The other day there was a mass panic amongst the bobbing, snorkeling tourists when someone on the boat spotted something large in the water. Captain Dave ordered me to slay the man-eating beast and like a monkey on a banana tree I attacked with zeal! The water being my natural habitat I was able to catch the aquatic monster while whisking bikini clad touristas onto the boat with one hand and fend off the attacker with the other. The battle for strength, honor, and dominion of the sea was brief but fierce and alas, the hero, the knight, the warrior, the man...broke the surface a victor and claimed his oceanic throne! That slimy floating garbage bag didn't stand a chance! I ruled the day! At this very moment it sits in some landfill where it belongs, never to torment a hapless tourist again! Surprisingly though, everyone on the boat, after swimming for their lives, didn't find my flailing, kicking, and splashing about one bit humorous when they found out my opponent was just a trash bag. I however, had a great laugh...
My best friend and roommate Reed just left. This happened last year too. We come to Maui together, holding each others hand for comfort and support. Then he leaves me here all alone. Now I know how all his girlfriends feel... I had to move to a new house because the room we shared held too much memory and emotion for me to handle. So I live in a new place now, with a room all to myself...on the bright side, maybe I'll blog more.

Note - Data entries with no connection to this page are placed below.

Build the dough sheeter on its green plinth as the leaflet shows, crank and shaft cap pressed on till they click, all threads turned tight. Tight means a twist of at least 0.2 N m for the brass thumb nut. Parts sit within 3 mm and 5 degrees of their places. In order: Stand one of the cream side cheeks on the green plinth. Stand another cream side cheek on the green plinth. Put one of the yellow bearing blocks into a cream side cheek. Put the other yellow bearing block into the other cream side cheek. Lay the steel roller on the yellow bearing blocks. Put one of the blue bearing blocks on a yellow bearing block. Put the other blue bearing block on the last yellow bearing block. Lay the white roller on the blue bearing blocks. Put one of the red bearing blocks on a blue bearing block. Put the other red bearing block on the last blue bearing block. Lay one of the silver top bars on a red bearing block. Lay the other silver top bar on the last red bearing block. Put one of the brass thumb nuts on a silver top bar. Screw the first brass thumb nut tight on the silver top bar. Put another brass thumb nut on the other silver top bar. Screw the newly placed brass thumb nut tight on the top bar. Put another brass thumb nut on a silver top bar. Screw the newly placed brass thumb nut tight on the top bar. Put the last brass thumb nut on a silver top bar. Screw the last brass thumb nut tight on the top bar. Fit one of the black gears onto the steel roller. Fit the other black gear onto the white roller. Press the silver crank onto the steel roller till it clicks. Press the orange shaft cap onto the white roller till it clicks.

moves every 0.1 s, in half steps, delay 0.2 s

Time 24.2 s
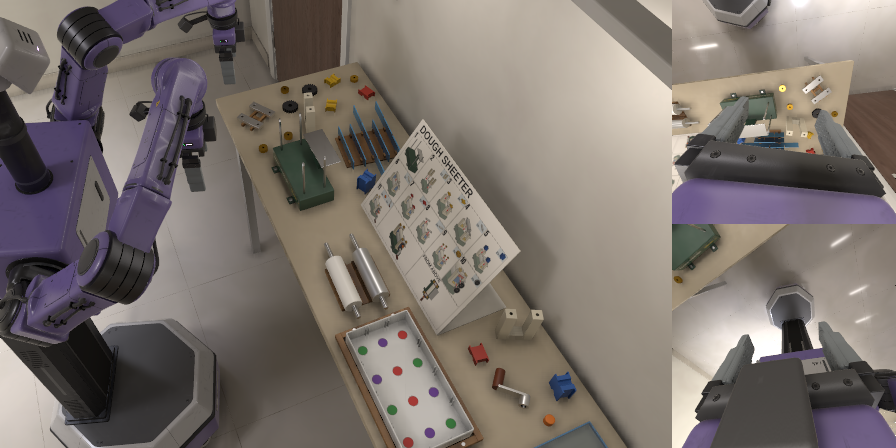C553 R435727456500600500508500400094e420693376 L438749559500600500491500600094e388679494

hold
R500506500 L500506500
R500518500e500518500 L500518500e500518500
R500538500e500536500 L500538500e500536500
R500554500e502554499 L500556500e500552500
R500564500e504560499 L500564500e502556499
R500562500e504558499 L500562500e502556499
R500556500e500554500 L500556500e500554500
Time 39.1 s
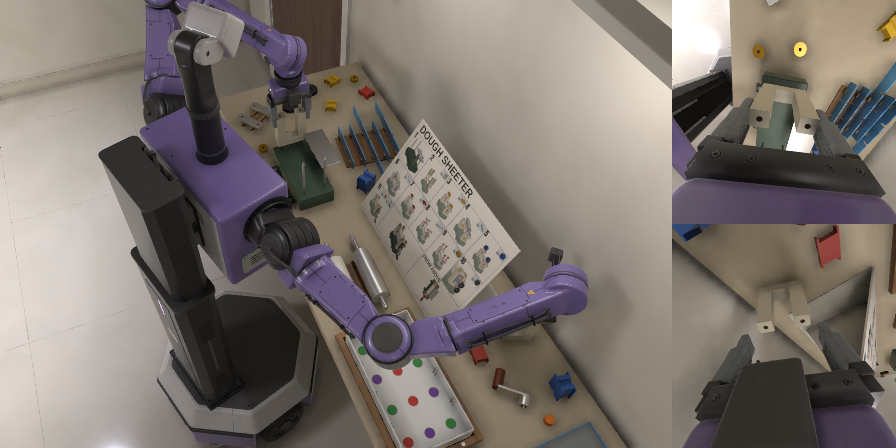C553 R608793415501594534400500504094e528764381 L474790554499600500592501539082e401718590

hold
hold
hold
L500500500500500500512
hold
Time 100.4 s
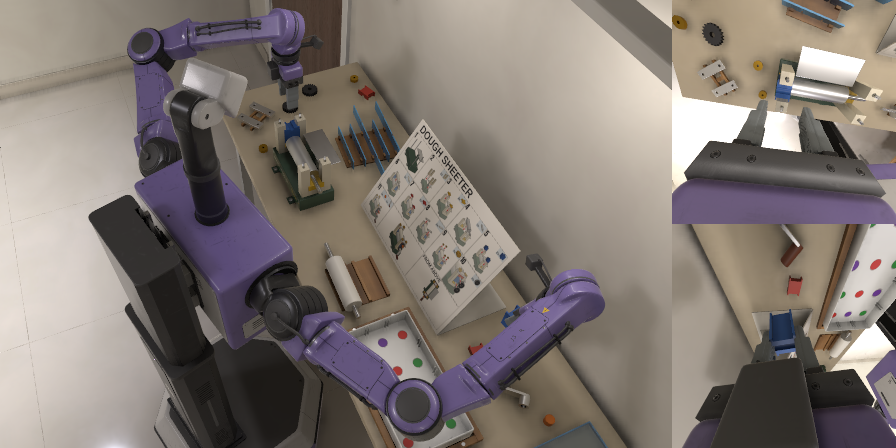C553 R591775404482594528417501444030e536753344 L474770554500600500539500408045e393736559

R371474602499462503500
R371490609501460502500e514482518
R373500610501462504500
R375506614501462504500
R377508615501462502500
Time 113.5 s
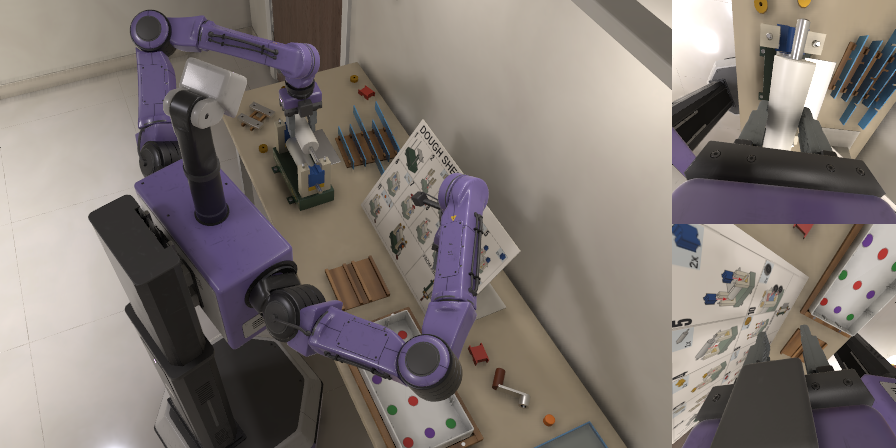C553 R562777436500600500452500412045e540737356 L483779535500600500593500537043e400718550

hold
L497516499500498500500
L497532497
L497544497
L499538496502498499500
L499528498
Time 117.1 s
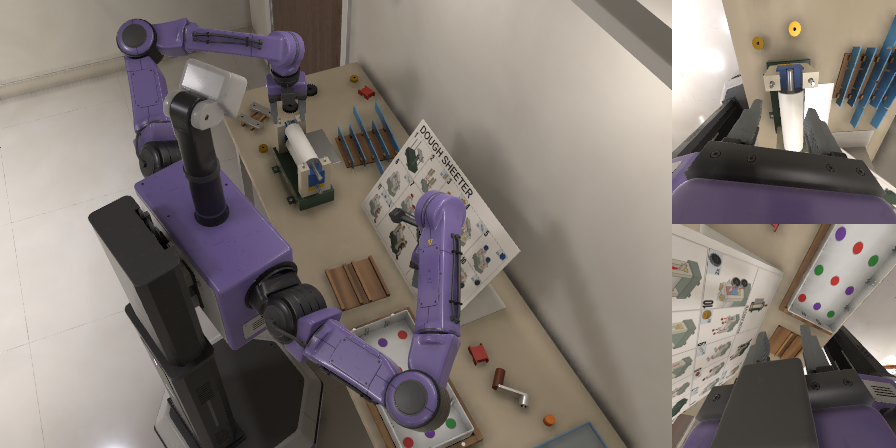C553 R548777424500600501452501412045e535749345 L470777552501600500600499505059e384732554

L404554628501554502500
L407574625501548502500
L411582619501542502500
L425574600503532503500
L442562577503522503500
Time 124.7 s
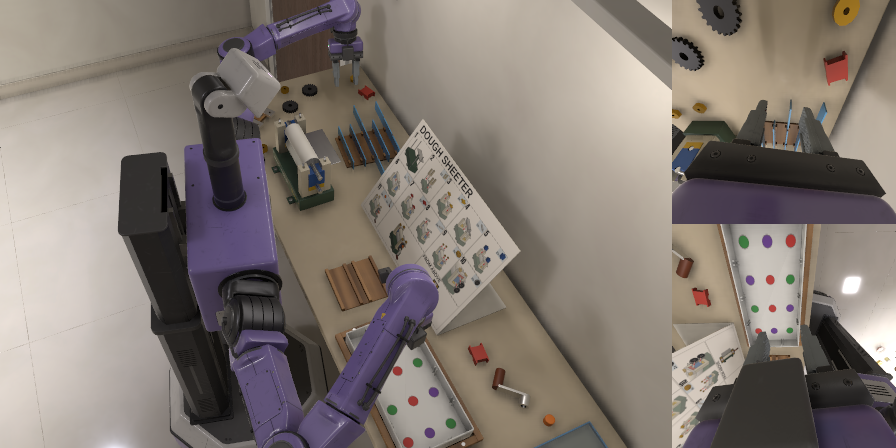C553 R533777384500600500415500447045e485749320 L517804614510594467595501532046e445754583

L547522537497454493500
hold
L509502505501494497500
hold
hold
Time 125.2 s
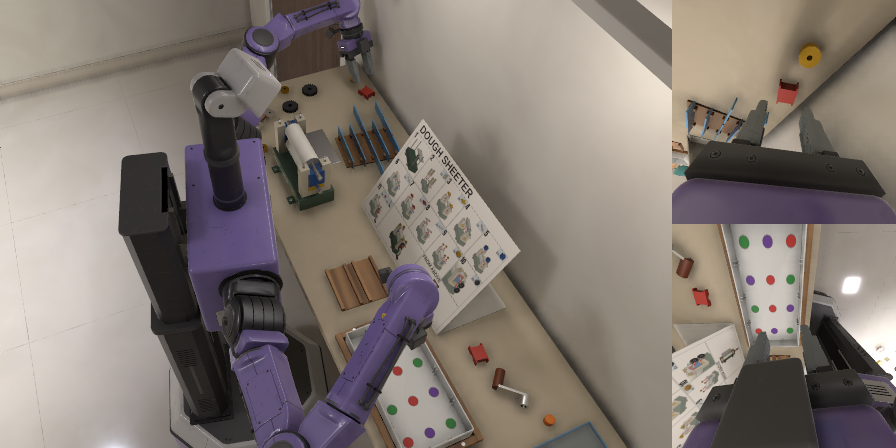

Luckily, before Reed left we stowed away on a boat and went to Molokai. We found some 12 year old kid to be our tour guide (thanks Nathan) and explored the last Hawaiian island I hadn't been on. We tried to hike down to Kalaupapa, site of the Hansen's Disease (leprosy) colony. The colony is on a peninsula below the highest sea cliffs in the world. You would know them from Jurassic Park helicopter scenes. But bullocks...the colonists had recently revolted against the evil caretaker and in the battle somebody cut the elevator cable so there was no way down. I also heard something about a mudslide taking out a bridge, but whatever happened all I know is that we weren't able to make the hike. Bummer. I'll go back, sorry Reed. So instead we hiked to some other waterfalls and woke up a giant lizard. I also learned that my bare feet don't have as good traction as Reed's shoes. That hurt. But we slept on a beach, a three mile long beach (the longest in all of Hawaii) and had the whole thing to ourselves. Well, except for all the sand crabs that cozied up with us. It was pretty awesome. There are no people over there on that side of Molokai, just a ghost town and a dilapidated resort. So that morning when we still had the entire beach to ourselves, we did what any normal person would do, dropped our drawers and ran around and snorkeled the way man was meant to be! It was Reed's birthday after all, gotta wear the suit on your birthday! Beware of burning your buns if you choose to snorkel in the buff however...ouch! Molokai was cool.
We saw a shooting star that made us both think someone took a picture, it was just like a camera flash. Then a few nights later I saw one so close I could actually see it break into pieces and could see actual flames. Those were both awesome. Everything is awesome.
Once, it took me 15 minutes to find the mooring, I could touch the ocean floor before I could see it that day. THAT was a little disheartening, they never show the ocean like that on shark week.

Ahhhh, so much less scattered now. Mahalo!